This has brought us figures like Hillary
Clinton, who as U.S. Secretary of State,
along with President Barack Obama, has
managed to impose the veil on Libyan women,
and has sought to do the same in Syria by
arming “moderate” Islamic fundamentalists.
Meanwhile, access to abortion is
increasingly subject to restrictions (many
of them approved by Democratic Party
legislators). Bourgeois feminists
are so focused on appealing to the
capitalist rulers and their arbiters of
official morality that the president NARAL
(which used to be called the National
Abortion Rights Action League before it
decided to drop the word “abortion” in favor
of “choice”) launched an on-line petition
asking Pope Francis to come to the
aid of Beatriz! This is absurd and downright
grotesque. The former Archbishop Bergoglio
not only opposed the timid attempt in 2006
of the Argentine government to permit
abortion in a few cases, in the 1970s, as
head of the Jesuit order in Argentina he was
complicit with the junta’s stealing of
children of leftist political prisoners it
murdered! In El Salvador, the
profound disdain for women’s rights on the
part of the bourgeois rulers was made clear
in the decision of the Supreme Court, which
made itself perfectly clear: “This court
holds that the rights of the mother can not
take precedence over those of the naciturus”
(fetus).

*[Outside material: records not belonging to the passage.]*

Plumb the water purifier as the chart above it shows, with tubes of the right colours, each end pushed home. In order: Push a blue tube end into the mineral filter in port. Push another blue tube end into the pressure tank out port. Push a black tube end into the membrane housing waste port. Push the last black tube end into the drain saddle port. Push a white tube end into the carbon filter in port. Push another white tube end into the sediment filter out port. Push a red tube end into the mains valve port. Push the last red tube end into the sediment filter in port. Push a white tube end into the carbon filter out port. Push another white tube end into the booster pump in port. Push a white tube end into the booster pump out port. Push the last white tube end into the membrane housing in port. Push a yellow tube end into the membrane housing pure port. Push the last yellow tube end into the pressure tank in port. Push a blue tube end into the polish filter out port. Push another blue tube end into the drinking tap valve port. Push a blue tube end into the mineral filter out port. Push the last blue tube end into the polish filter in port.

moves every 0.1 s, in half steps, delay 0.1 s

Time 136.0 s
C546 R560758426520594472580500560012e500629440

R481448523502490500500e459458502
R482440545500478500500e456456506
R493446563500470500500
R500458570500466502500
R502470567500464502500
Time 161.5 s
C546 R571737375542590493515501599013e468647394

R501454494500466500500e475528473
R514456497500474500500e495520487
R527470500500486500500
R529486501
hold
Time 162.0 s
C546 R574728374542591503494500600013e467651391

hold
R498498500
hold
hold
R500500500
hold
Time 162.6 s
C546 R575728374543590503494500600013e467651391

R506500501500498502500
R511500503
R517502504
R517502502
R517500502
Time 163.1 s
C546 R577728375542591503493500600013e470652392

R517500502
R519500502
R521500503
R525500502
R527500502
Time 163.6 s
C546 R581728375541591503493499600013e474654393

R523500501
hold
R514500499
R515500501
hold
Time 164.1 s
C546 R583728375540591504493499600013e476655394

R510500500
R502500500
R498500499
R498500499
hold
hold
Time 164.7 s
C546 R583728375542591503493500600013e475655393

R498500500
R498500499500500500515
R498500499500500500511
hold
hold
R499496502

This is a death
sentence. Thus it ruled that “there is
an absolute impediment to authorizing an
abortion in that it would contradict the
constitutional protection to the human
person ‘from the moment of conception’.” What noble
“pro-life” sentiments of these reactionary
magistrates who would condemn a women to die
in the name of the survival (which in this
case was impossible) of the naciturus!
They are true heirs of Salvadoran dictator
Maximiliano Hernández Martínez, a
theosophist who once declared that “it is a
greater crime to kill an ant than a man,”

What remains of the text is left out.